Illustrator Carson Ellis (Home, Du Iz Tak?) is running a Quarantine Art Club for her followers. She posts prompts — such as “is a cat,” “wearing glasses” and “holding a golden scepter” — and encourages readers to create their own art in response. She shares some of the results using the hashtag #QuarantineArtClub and features some on her website, too.
The “Authors Everywhere!” YouTube channel, started by Susan Tan, who wrote the Cilla Lee-Jenkins series for middle-grade readers, includes activities, writing workshops and readings from a range of authors. In addition to keeping kids busy, the workshops are also meant to give young people an emotional outlet for addressing their fears about the pandemic.

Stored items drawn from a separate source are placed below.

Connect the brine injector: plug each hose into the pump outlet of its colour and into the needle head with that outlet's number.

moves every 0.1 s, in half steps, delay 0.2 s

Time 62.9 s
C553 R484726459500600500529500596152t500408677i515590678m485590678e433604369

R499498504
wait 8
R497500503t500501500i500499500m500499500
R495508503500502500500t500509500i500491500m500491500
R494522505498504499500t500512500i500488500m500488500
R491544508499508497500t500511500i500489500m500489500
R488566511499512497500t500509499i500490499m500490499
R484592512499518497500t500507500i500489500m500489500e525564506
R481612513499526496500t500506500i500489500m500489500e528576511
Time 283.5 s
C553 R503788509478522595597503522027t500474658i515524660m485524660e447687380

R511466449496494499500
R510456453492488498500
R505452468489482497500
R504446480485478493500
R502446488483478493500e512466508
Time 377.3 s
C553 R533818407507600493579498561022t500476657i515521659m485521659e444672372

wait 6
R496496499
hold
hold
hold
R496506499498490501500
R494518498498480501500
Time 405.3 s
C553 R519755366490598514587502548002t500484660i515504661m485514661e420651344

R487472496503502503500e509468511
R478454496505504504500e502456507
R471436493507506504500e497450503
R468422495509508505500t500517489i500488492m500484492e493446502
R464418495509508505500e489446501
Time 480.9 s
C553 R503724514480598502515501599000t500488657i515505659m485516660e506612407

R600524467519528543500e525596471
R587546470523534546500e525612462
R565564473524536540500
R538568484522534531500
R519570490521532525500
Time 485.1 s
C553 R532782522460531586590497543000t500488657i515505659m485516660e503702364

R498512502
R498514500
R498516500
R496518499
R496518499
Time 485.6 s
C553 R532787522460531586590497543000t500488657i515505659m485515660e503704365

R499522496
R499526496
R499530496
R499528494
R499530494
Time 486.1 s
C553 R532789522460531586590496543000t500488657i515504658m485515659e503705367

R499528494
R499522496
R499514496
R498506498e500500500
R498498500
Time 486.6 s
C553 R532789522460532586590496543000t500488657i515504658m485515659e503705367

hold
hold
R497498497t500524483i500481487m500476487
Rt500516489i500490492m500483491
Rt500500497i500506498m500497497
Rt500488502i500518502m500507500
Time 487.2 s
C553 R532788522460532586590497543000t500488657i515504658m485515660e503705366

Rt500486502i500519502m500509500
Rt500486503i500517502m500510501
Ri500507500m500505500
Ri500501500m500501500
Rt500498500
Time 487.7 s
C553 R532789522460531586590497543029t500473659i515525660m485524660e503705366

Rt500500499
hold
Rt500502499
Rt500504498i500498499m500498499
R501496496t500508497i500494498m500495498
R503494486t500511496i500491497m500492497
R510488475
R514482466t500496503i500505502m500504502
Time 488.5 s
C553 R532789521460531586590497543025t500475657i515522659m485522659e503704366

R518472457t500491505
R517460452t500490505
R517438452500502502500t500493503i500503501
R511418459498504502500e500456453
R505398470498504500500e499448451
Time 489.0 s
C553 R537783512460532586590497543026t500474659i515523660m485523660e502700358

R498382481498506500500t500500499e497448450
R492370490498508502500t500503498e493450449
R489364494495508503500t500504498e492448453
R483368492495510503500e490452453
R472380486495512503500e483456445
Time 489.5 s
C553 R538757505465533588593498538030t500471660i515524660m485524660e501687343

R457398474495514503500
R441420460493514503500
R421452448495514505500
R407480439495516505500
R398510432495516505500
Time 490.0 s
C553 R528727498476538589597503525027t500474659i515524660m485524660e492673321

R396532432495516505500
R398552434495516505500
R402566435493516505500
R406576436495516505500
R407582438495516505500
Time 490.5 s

Susan Verde, who wrote the picture books I Am Love and I Am Human, among others, is reading from her books live on Instagram. She is also starting a channel for kid-friendly meditations and mantras.
Everywhere Book Fest
In response to the dozens of canceled book festivals, three young adult writers decided to start the Everywhere Book Fest, “a virtual gathering of kid-lit authors, books and readers that will bring the book festival experience to everyone,” according to their website. The festival is the brainchild of Ellen Oh, Christina Soontornvat and Melanie Conklin, who also co-founded the nonprofit We Need Diverse Books. “There’s a real opportunity here to change the way people connect with authors and interact with books,” Conklin told Publishers Weekly.